So what does it all lead? You have always emphasized the importance of the correct allocation of assets. With so many worldwide uncertainties, the domestic markets seem more manageable. Do they have to focus exclusively on domestic assets, the exposure to exports and sectors to the global targeted sectors reduce or diversify?
Manuesh relative: I believe that India will probably perform better than the US. The AI investment cycle in the US seems to have a peak and Nasdaq is confronted with a headwind because of the high ratings. India has lagged behind the last 8-10 months than emerging markets, but this underperformance can now turn around. In the next 6-12 months, Indian shares could perform relatively better than other emerging markets.
In comparison with bonds, the long -term bonds could yield attractive returns in the coming three years, in particular if the rates fall from 7.15% to 6.15%. However, short -term bonds are expensive, so they may not be that attractive.

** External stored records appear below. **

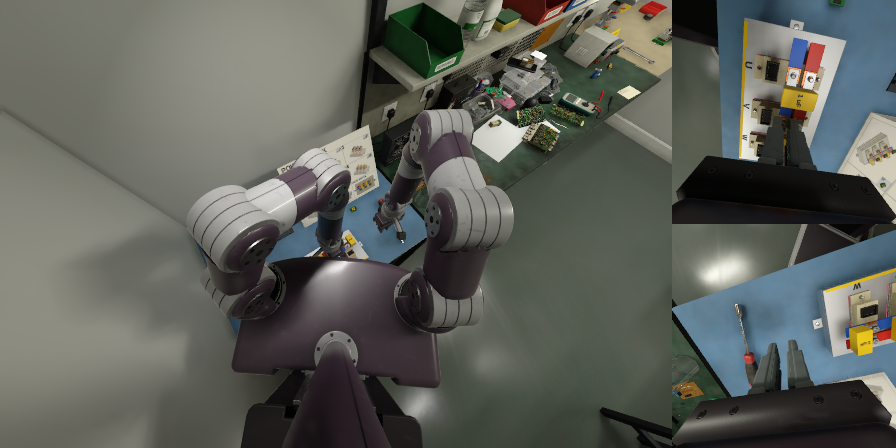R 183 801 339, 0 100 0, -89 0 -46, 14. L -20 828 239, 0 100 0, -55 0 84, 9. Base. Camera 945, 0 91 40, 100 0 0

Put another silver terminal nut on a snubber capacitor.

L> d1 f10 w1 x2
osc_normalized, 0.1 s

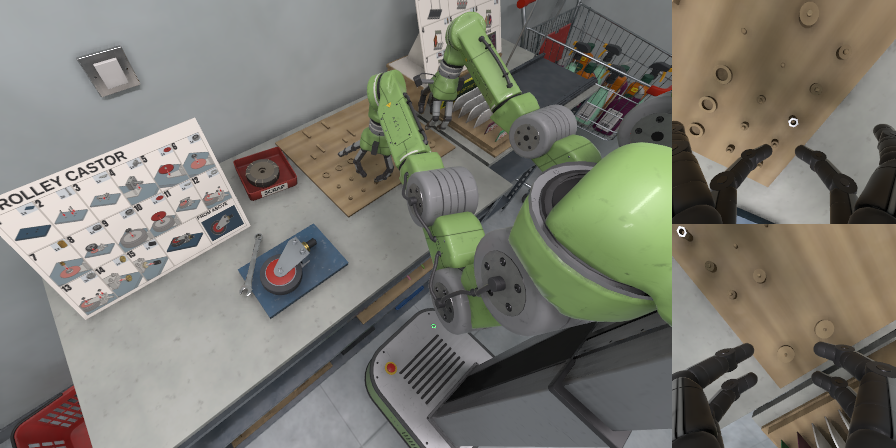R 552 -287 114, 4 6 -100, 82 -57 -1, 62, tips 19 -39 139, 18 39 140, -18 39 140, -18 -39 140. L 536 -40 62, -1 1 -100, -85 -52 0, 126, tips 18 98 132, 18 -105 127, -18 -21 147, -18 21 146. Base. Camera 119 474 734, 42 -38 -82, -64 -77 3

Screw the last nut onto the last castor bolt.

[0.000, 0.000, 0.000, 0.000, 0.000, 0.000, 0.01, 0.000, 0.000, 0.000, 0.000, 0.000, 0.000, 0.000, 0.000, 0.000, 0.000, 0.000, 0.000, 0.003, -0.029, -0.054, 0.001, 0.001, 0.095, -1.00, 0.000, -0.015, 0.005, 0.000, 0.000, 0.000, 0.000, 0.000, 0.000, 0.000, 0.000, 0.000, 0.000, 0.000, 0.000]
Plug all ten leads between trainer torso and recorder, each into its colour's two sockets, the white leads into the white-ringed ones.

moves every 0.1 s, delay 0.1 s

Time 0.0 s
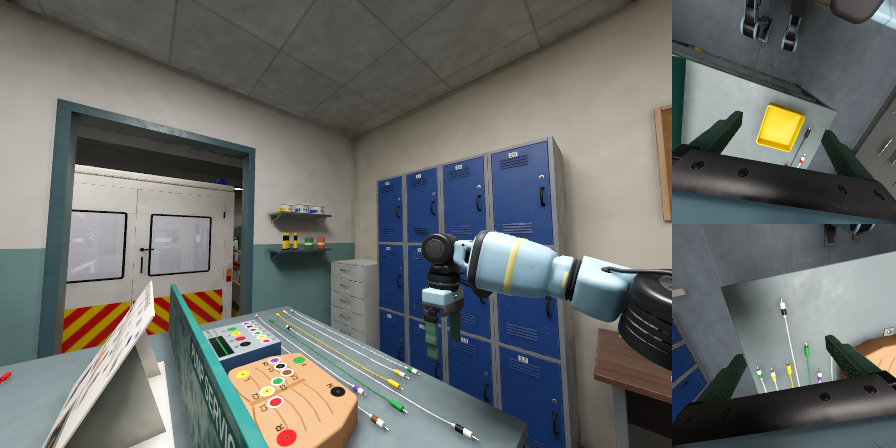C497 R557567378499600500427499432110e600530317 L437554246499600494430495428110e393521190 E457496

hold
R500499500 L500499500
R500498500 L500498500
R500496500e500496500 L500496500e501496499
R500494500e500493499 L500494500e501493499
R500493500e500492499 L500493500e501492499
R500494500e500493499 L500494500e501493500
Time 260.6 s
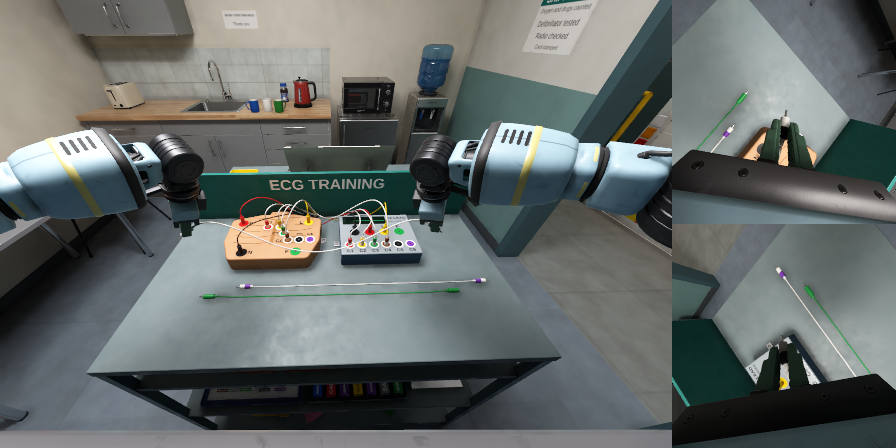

In general, a balanced portfolio with moderate exposure to shares is logical, although investors have to temper expectations, because the return in India can be modest in the coming year, about 10%, in contrast to the higher return that has been seen in the past five years.
How should investors approach the allocation of debt to shares?
Manuesh relative: Allocation depends on individual circumstances. For example, a senior investor can give priority to instruments with fixed-income income that yield 8-9%, while a younger investor can assign more to shares. In general, maintaining a decent allocation of shares is generally reasonable. Because market timing is difficult, systematic investment plans (SIPs) and spread investments in the coming 12 months are wise.
What about the dollar? Can it weaken further?
Manuesh relative: The USD can somewhat reinforce against developed markets in the case of global risk-off scenarios, but the INR has already absorbed the most losses. From a domestic point of view, the USD-Inr rate is probably approaching its peak, unless unexpected problems, such as rates, arise.
And gold? Will it remain as expensive if it is now?
Manuesh relative: Gold is expensive and largely speculative, influenced by geopolitical developments. For long periods it does not yield a significant return or dividends. It is very cyclical and performs exceptionally well for a few years, but stood still for decades. Investors must be careful with position in gold, taking into account the fact that it acts in the first place as an alternative currency instead of as a growth -active.